PRP is a concentration of autologous platelets, and it poses no risk for transmissible disease in human being. And growth factors of platelet are in their normal ratios, which result in most effective interworks. That distinguishes PRP from recombinant growth factors such as recombinant human PDGF or the recombinant human BMPs, which are single growth factors often in super physiologic doses.
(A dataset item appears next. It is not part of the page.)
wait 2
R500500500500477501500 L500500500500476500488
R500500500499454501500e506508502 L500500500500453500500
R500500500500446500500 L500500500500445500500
In addition, PRP can be produced easily and rapidly.

However, at present there are some doubts in bone repair PRP. Some questions yet remain: how and when growth factors are secreted by platelets, what is their viability, what is the correlation between their concentration and the number of platelets, and so on. Further investigations are necessary to clarify these points.

References:

1. Weibrich G, Kleis WKG, Hafner G. Growth factor levels in the platelet-rich plasma produced by 2 different methods: Curasan-type PRP kit versus PCCS PRP system. Int J Oral Maxillofac Implants 2002;17:184-190.
   
2. Linkhart TA, Mohan S, Baylind DJ. Growth factors for bone growth and repair: IGF, TGF beta and BMP. Bone 1996;19:1S-2S.
   
3. Marx RE, Carlson E, Eichstaedt R, et al. Platelet-rich plasma:Growth factor enhancement for bone grafts. Oral Surg Oral Med Oral Pathol Oral Radiol Endod 1998;85:638-646.
   
4. Slater M, Patava J, Kingham K, et al. Involvement of platelets in stimulating osteogenic activiey. J Orhtop Res 1995;13:655-663.
   
5. Whitman DH, Berry RL, Green DM. Platelet gel: an autologous alternative to fibrin glue with applications in oral and maxillofacial surgery. J Oral Maxillofac Surg 1997;55:1294-1299.